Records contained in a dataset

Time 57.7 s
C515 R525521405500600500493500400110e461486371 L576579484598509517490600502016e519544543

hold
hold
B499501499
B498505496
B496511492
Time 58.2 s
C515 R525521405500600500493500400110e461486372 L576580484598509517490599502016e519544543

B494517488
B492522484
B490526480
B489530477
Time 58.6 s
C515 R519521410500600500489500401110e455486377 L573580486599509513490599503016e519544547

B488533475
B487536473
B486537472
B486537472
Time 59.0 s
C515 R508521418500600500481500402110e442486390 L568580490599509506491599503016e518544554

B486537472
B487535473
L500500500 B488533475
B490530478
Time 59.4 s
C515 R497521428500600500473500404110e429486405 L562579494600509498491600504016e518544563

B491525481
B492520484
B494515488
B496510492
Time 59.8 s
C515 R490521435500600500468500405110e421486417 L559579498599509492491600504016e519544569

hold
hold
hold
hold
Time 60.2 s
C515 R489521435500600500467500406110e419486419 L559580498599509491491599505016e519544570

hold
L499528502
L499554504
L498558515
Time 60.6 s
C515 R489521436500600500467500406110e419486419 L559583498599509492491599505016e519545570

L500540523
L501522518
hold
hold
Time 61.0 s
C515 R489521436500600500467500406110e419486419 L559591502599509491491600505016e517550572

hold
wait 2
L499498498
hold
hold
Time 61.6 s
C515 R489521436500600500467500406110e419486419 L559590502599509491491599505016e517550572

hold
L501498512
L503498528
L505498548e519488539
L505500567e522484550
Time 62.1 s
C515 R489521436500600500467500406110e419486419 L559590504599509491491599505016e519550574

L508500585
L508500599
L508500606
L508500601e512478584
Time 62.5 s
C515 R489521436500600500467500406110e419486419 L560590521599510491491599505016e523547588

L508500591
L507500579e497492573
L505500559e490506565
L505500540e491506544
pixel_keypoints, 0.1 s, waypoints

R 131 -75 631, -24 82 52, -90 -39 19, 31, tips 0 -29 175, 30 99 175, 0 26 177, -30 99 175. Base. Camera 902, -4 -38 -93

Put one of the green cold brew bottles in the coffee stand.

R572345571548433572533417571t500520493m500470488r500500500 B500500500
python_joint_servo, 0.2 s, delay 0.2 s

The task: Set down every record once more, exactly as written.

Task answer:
Time 57.7 s
C515 R525521405500600500493500400110e461486371 L576579484598509517490600502016e519544543

hold
hold
B499501499
B498505496
B496511492
Time 58.2 s
C515 R525521405500600500493500400110e461486372 L576580484598509517490599502016e519544543

B494517488
B492522484
B490526480
B489530477
Time 58.6 s
C515 R519521410500600500489500401110e455486377 L573580486599509513490599503016e519544547

B488533475
B487536473
B486537472
B486537472
Time 59.0 s
C515 R508521418500600500481500402110e442486390 L568580490599509506491599503016e518544554

B486537472
B487535473
L500500500 B488533475
B490530478
Time 59.4 s
C515 R497521428500600500473500404110e429486405 L562579494600509498491600504016e518544563

B491525481
B492520484
B494515488
B496510492
Time 59.8 s
C515 R490521435500600500468500405110e421486417 L559579498599509492491600504016e519544569

hold
hold
hold
hold
Time 60.2 s
C515 R489521435500600500467500406110e419486419 L559580498599509491491599505016e519544570

hold
L499528502
L499554504
L498558515
Time 60.6 s
C515 R489521436500600500467500406110e419486419 L559583498599509492491599505016e519545570

L500540523
L501522518
hold
hold
Time 61.0 s
C515 R489521436500600500467500406110e419486419 L559591502599509491491600505016e517550572

hold
wait 2
L499498498
hold
hold
Time 61.6 s
C515 R489521436500600500467500406110e419486419 L559590502599509491491599505016e517550572

hold
L501498512
L503498528
L505498548e519488539
L505500567e522484550
Time 62.1 s
C515 R489521436500600500467500406110e419486419 L559590504599509491491599505016e519550574

L508500585
L508500599
L508500606
L508500601e512478584
Time 62.5 s
C515 R489521436500600500467500406110e419486419 L560590521599510491491599505016e523547588

L508500591
L507500579e497492573
L505500559e490506565
L505500540e491506544
pixel_keypoints, 0.1 s, waypoints

R 131 -75 631, -24 82 52, -90 -39 19, 31, tips 0 -29 175, 30 99 175, 0 26 177, -30 99 175. Base. Camera 902, -4 -38 -93

Put one of the green cold brew bottles in the coffee stand.

R572345571548433572533417571t500520493m500470488r500500500 B500500500
python_joint_servo, 0.2 s, delay 0.2 s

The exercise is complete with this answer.